Is not it a great idea? Living underground, in the space that would be occupied by a vehicle that is no longer used. If cars disappeared, how much wasted space that could be turned into wonderful single-person homes! What’s the problem? Housing is the central theme of the Norwegian film ‘Arkitekten’, available on Filmin, the Catalan platform that also celebrates its Atlàntida Film Fest these days in style, in Mallorca. Recently, former President Zapatero said in an interview that during his term the biggest structural problems in Spain were employment and housing, and then everything else. And that today, the same. The house has a thousand facets and this series tries to identify them and turn them around as best it can.
For starters, we live somewhere in the near future, where everything is sinister but resonates with life today: voice assistants maintain that haunting HAL-9000 vibe, delivery drones replace a visit from your mother, and we interact with answering machines. automatic when we call the bank —the violence of this sequence in the series, the first, is brutal. The favorable granting of a mortgage is a dream and the one who manages to pay the down payment on a mini-apartment is perhaps thanks to the fact that he has received compensation because he has been violently robbed. There are even people who have started living illegally in garage spaces separated by curtains.
One of those who opts for this solution is Julie, who is going through all these problems, but on top of that she works as an intern in an architecture studio. One project could get her out of poverty: she’ll invent some way to build thousands of new homes in the crowded center of the city. A new law allows building houses without windows and the solution will be in the garage: “it doesn’t cost anything, the foundations are already made, and better without windows, since glass is very expensive” (by the way, the developers that appear are very magnificent and nothing “vultures”). Unexpectedly, Julie makes a friend on the other side of the curtain, in the adjacent garage space. Her name is Kaja, and it turns out that she is also an activist against urban barriers: with her radio she goes around the city slicing up thoughtful decorations, for example, so that no one sits down or a homeless person cannot sleep, something that we all see appear undisguisedly. in the ornamental elements of our cities. The relationship between the two, Julie and Kaja, seems to want to tell us something positive about contact between neighbors. We would be forced to understand each other if we all lived a curtain away and, perhaps, one in a million, we would find the most beautiful of friendships. There has to be something more than contact.

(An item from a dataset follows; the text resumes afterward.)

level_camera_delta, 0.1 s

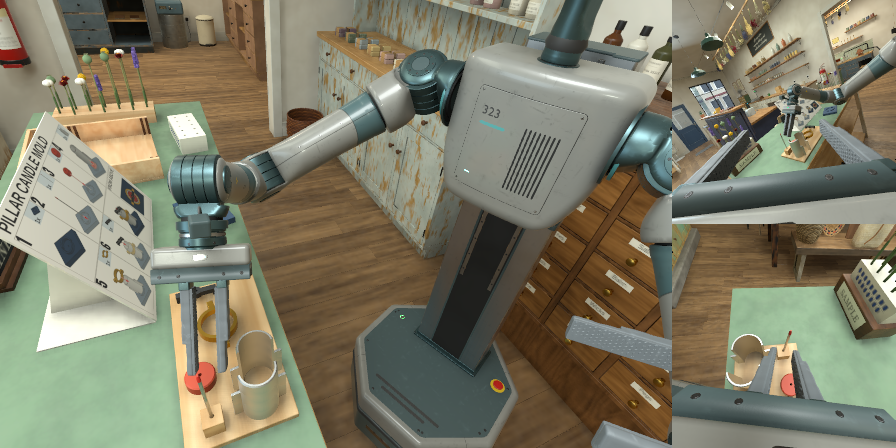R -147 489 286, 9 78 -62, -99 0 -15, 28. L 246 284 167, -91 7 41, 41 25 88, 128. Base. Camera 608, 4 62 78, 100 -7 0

The series is very short —not even 80 minutes— and so minimalist that there is barely room to go into too many complexities. Beyond the visual and geometric beauty of the places, the characters can be counted on the fingers of one hand and everything seems a bit forced. The plot of the activist enters with a shoehorn, wanting to touch more sticks of the right to the city, as the academic Henri Lefebvre called it and David Harvey has dedicated his entire life to studying. Thus, in a short time, the right to public and private space is mixed, an interesting combination that would require more time. There is a very good moment in which Julie waits for her mother in a square, and a woman appears who reminds her that if she spends more than five minutes there, she is obliged to consume —the worker goes with a backpack-coffee maker on her back— . This is by no means crazy about the series, it is simply a slight exaggeration of the palpable trend towards the privatization of public spaces and the relentless drive towards hardly any leisure without spending in our societies. We see the same with face-to-face attention in the bank: there are already those who propose to collect it, just like in the series.
Only another couple of characters are explored, very grotesque, which are supposed to be the note of existentialist Nordic humor – in my case, laughter has not worked, nor has the “microwave rap” scene. Between the four of them, they generate a landscape that is too schematic for a very complex reality. More than real people, they seem like archetypes of moral options in the face of problems (activism at one extreme, insurance scam at another), which adds an air of strangeness to everything, encapsulated in the character of Julie. She also has an Asperger aura that reinforces this dystopian reverie.
This distance means that we don’t empathize with anyone —it’s not that it has to be that way—, but personally I would give the series an adjective: insufficient. It may be because I was expecting proposals or solutions, and here there are none —and it didn’t have to be that way either, error of expectations. It is tremendously negative and hopeless, so it is up to the viewer to wonder what to do to avoid moving towards that portrayed site, how to favor other things, what does a home mean and why should it have light and more than ten square meters, how do we do it if everyone we want to live in the same place… proposals, answers, which we will have to find elsewhere.